Принцип организации научной работы на клинических кафедрах института тогда был такой: в лаборатории при кафедре силами её сотрудников и старшего лаборанта с биохимическим образованием осваивались какие-нибудь относительно новые «продвинутые» методы исследования, изучавшие деятельность какого-либо органа. Затем для каждого из начинающих учёных выбиралось заболевание, прямо с этим органом не связанное, и предлагалось изучить функцию, а если возможно, и морфологию этого органа у больных с различными формами и стадиями выбранного заболевания.
Поскольку в организме всё взаимосвязано, такой подход был безошибочным и позволял решить определённую проблему в рамках кандидатской диссертации.
Мне поручили оценить значимость прозеринового теста для диагностики хронического панкреатита у больных с патологией печени и желчного пузыря.
Тема меня не очень увлекла, т. к. тот факт, что поджелудочная железа страдает при всех заболеваниях печени и желчных путей: слишком интимно связаны их выводящие протоки, не нуждается в доказательстве.

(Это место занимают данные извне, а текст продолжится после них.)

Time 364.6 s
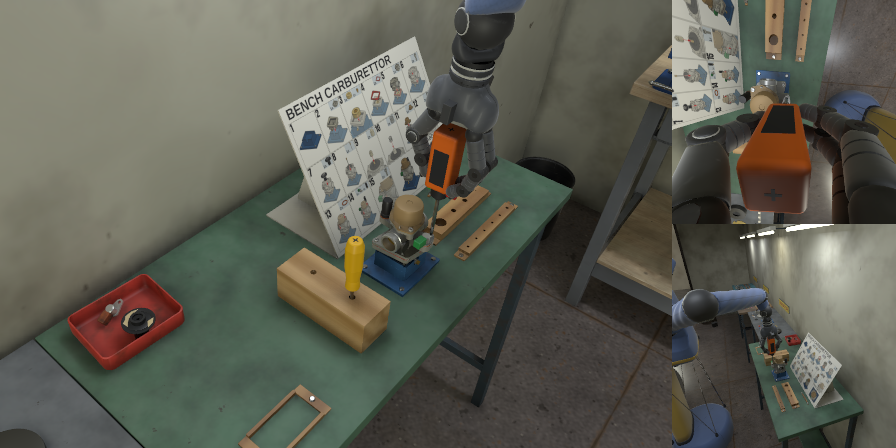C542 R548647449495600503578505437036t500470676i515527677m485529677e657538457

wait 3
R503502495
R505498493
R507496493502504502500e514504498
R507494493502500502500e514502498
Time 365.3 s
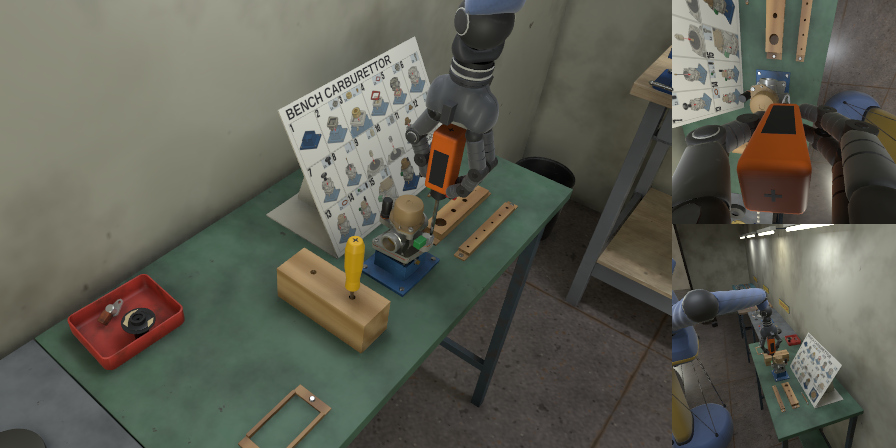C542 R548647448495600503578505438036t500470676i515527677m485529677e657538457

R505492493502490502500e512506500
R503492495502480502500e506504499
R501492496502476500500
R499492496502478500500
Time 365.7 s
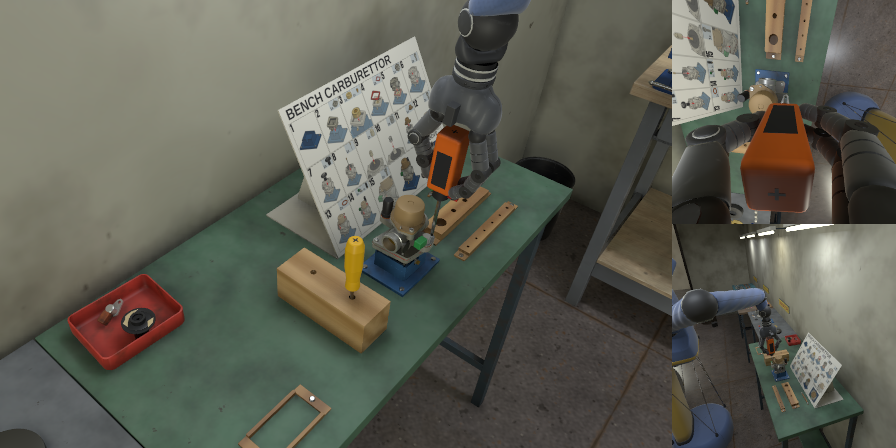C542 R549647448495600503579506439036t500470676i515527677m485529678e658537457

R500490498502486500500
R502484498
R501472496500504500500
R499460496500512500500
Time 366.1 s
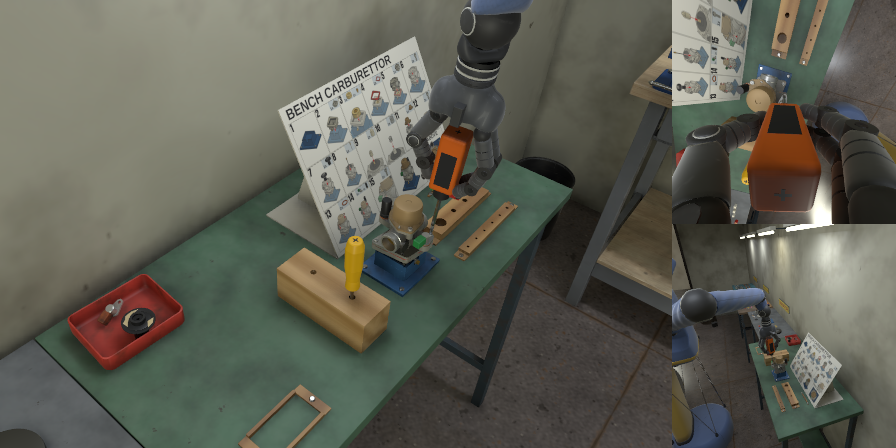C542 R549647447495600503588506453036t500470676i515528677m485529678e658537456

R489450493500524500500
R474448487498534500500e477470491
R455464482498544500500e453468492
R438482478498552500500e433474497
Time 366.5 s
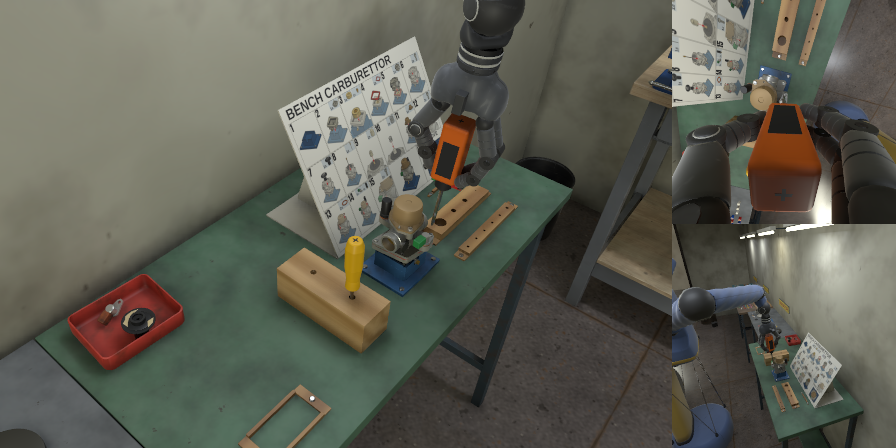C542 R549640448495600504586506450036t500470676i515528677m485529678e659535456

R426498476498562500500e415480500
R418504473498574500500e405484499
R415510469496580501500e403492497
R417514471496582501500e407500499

Но это был первый опыт.
Обследовав 21 больного и 15 здоровых, вычертив графики и обобщив результаты, я получила 6 типов кривых. Один из них, наиболее показательный, был уже описан в монографии, один был проявлением нормы, остальные давали пищу для размышлений и предположений. Неожиданно для меня на научной студенческой конференции в конце 6 курса, моё сообщение заняло первое место в терапевтической секции.

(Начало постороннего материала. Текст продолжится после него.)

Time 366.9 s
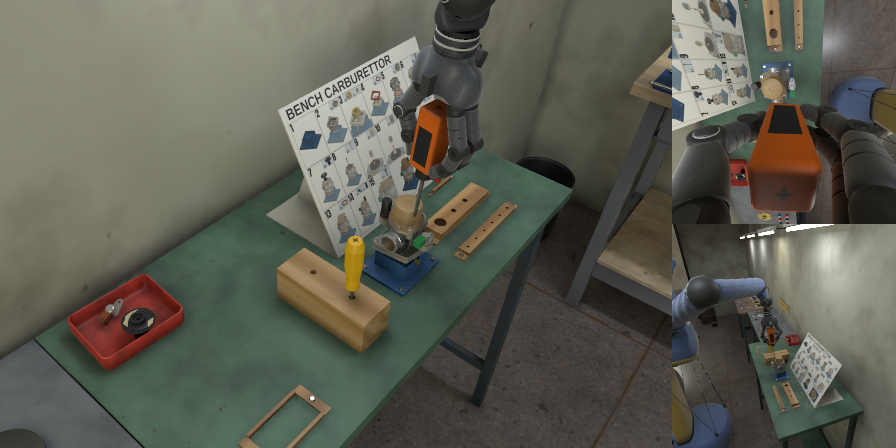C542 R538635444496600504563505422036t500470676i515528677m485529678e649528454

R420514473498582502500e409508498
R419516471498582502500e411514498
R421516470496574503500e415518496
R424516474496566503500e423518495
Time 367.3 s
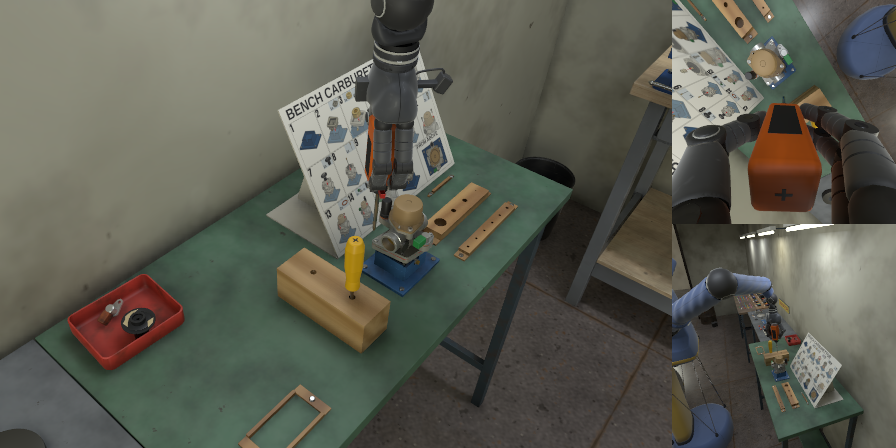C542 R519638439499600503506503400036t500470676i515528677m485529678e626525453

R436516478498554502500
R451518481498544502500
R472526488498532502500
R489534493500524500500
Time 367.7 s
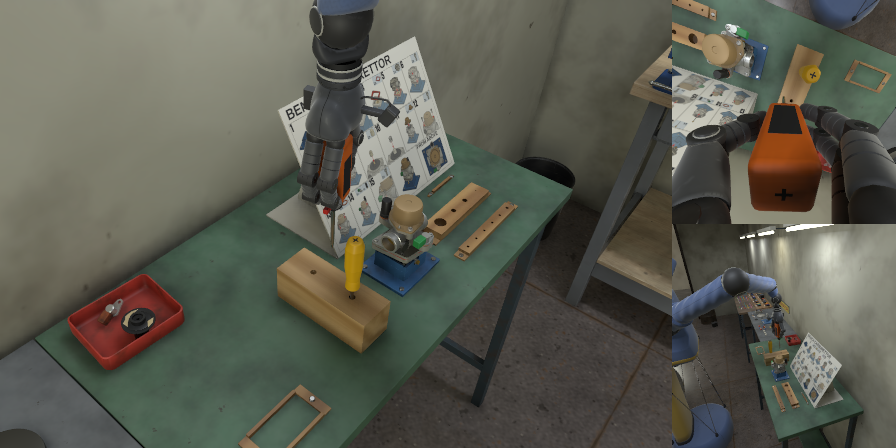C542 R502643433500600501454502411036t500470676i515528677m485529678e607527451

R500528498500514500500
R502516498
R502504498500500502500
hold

Что делать дальше? Заведующий кафедрой профессор Кравченко Л. Ф. предлагал продолжать эту тему, подключив исследование сока поджелудочной железы и некоторые другие методики, и таким образом заложить основу будущей кандидатской диссертации. Но, хорошо подумав, я решила всё же отказаться. Дело в том, что содержание амилазы в крови зависело от так называемого «феномена уклонения ферментов», который возникал при отёке и сдавлении протоков поджелудочной железы, и чтобы судить об истинном объёме её продукции, надо было бы одновременно определять активность ферментов и в крови, и в дуоденальном содержимом. Следовательно, от зондирования больных никуда было бы не деться, а мне ужасно не хотелось связываться с этой малоприятной процедурой. Забегая вперёд, скажу, что дуоденальное исследование в практической медицине сейчас очень редко где применяется, разве что в санаториях и в научно-исследовательских институтах, где исследуют тонкий биохимический состав желчи для решения некоторых пока ещё оторванных от практики, но далеко не бесперспективных задач. Прозериновый тест, целесообразный, в основном, для диагностики степени «истощения» поджелудочной железы, как показало будущее, так и не привился: ведь сначала при УЗИ, а теперь и с помощью КТ (компьютерной томографии) можно определить состояние и структуру органа, не вызывая у больного неприятных ощущений. Но главное, этот путь не сулил мне никаких открытий, а моя честолюбивая и уже вкусившая азарта изучения нового душа жаждала заняться исследованием чего-нибудь малоизученного.